A Peptide Nanoregulator Enriched at the Endoplasmic Reticulum for Boosting Fractionated Radiotherapy-Mediated Antitumor Immune Response

Abstract

Fractionated radiotherapy (FRT), typically delivering low-dose radiation of 2 Gy per fraction, has been used as the main clinical treatment regimen for various tumors. However, its therapeutic efficacy is severely hindered by inadequate pro-immunogenic effect and ionizing radiation-induced immunosuppression. Herein, a peptide nanoregulator (SP^ER-NO-Ind) is constructed from self-assembling peptides that can enrich nitric oxide (NO) at the endoplasmic reticulum (ER) and inhibit indoleamine 2,3-dioxygenase (IDO) to enhance FRT-mediated antitumor immunity and reinforce treatment outcomes. SP^ER-NO-Ind triggered S-nitrosylation of the ryanodine receptor by ER-specific enrichment of NO, triggering the release of Ca²⁺ within ER and induction of robust ER stress. The combination of 2 Gy γ-radiation with SP^ER-NO-Ind induced intense immunogenic cell death (ICD) in ER-stressed 4T1 cells. Furthermore, this nanoregulator inhibited IDO and decreased kynurenine production, reversing FRT-induced immunosuppressive effects.
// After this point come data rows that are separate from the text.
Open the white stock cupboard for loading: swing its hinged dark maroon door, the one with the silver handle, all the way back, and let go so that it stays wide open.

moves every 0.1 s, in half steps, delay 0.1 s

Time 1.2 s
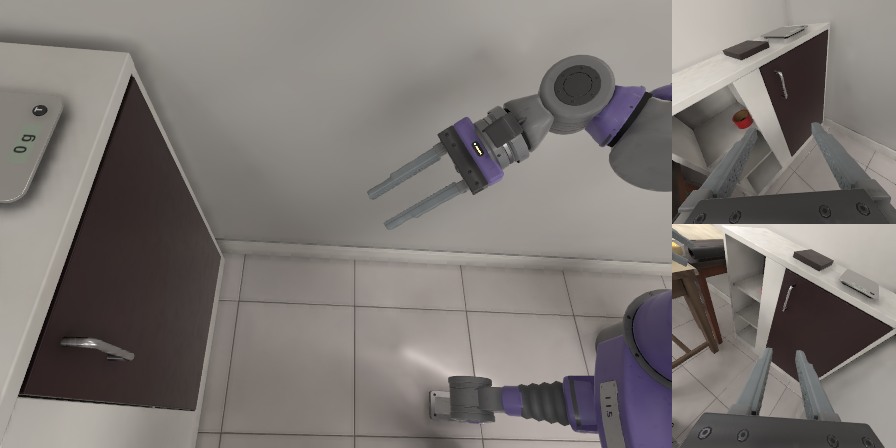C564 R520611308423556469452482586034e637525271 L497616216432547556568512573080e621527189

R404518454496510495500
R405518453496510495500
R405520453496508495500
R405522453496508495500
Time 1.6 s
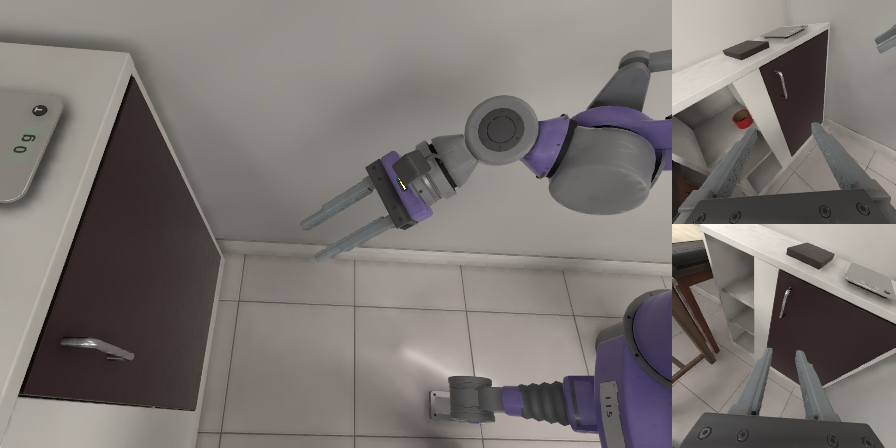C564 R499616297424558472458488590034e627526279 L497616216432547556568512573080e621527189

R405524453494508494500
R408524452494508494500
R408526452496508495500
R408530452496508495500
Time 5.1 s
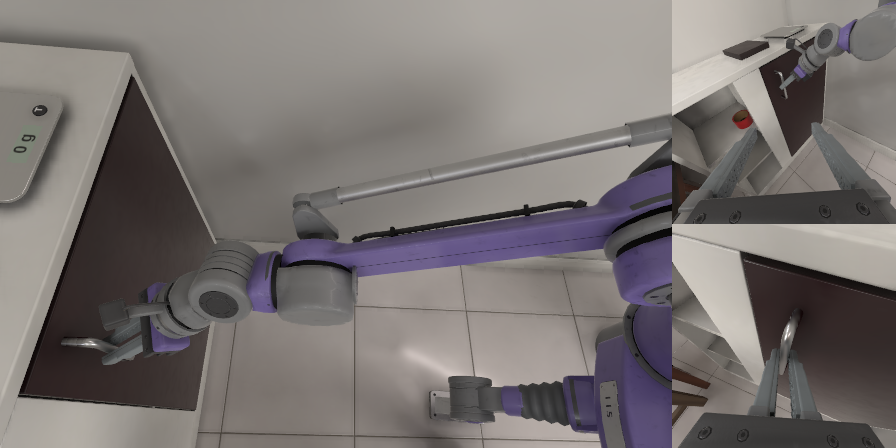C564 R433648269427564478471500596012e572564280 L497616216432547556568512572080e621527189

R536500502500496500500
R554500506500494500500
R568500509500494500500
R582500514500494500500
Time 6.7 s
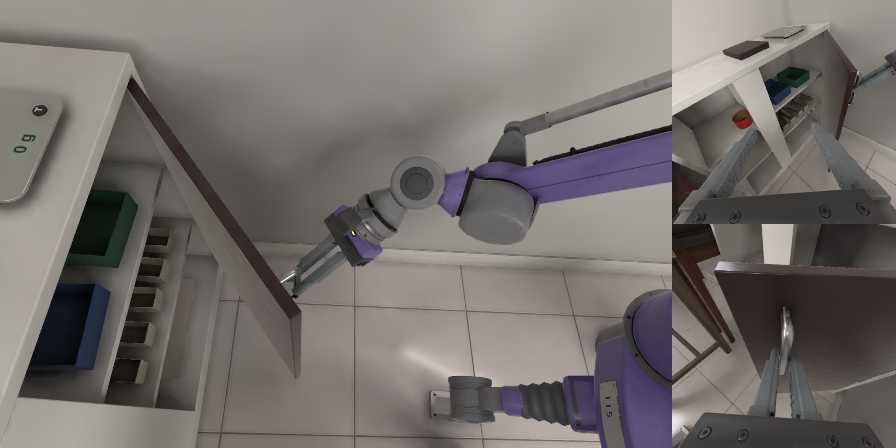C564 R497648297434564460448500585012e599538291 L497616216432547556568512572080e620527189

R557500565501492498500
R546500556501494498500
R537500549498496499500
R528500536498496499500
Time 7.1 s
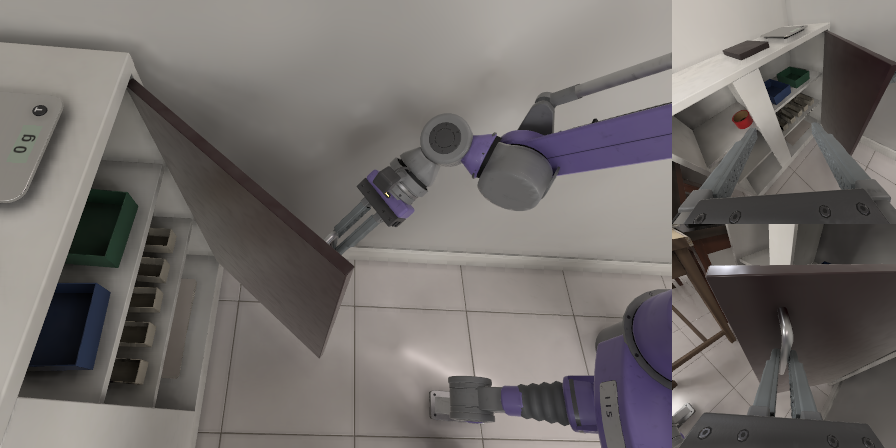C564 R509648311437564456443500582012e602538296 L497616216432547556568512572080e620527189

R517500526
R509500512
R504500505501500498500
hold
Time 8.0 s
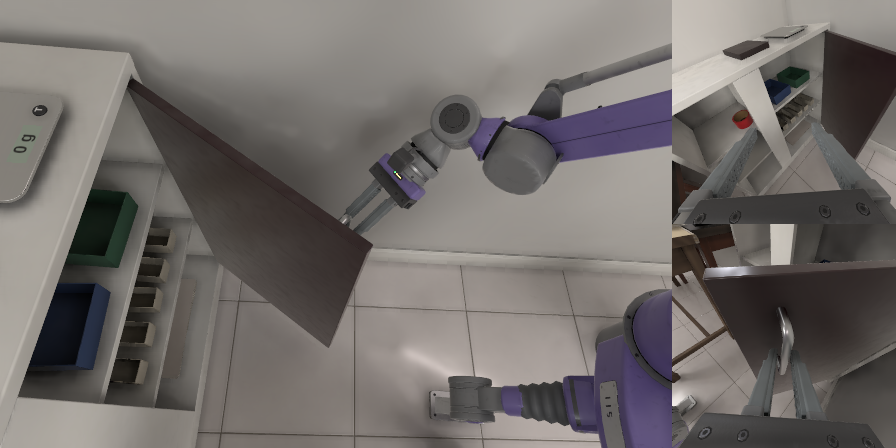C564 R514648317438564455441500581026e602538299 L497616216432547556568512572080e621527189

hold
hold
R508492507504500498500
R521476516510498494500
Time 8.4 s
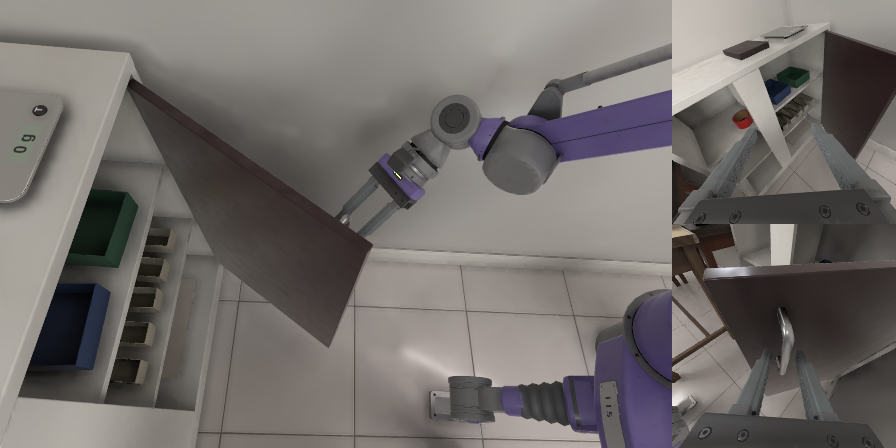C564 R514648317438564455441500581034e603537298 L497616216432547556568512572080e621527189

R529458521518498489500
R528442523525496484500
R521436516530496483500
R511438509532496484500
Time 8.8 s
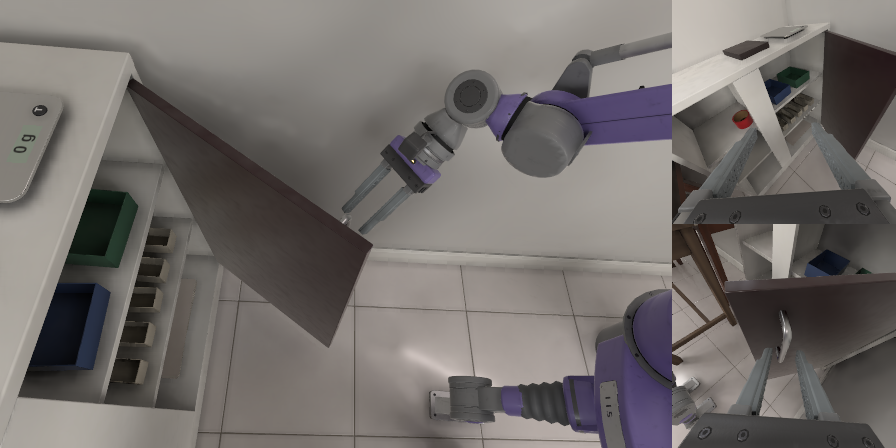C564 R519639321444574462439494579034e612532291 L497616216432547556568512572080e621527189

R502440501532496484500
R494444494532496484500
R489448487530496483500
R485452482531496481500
The combined application of FRT and SP^ER-NO-Ind demonstrated superior efficacy in suppressing breast tumor growth, amplifying abscopal effects, and inhibiting metastasis in mice. The SP^ER-NO-Ind treatment achieved a 40% decrease in the total radiation dose while securing equivalent tumor suppression efficacy. Collectively, the work presents a facile approach to augment the efficacy of fractionated radiotherapy for tumors, opening up a new way to enhance the antitumor immune response of radiotherapy.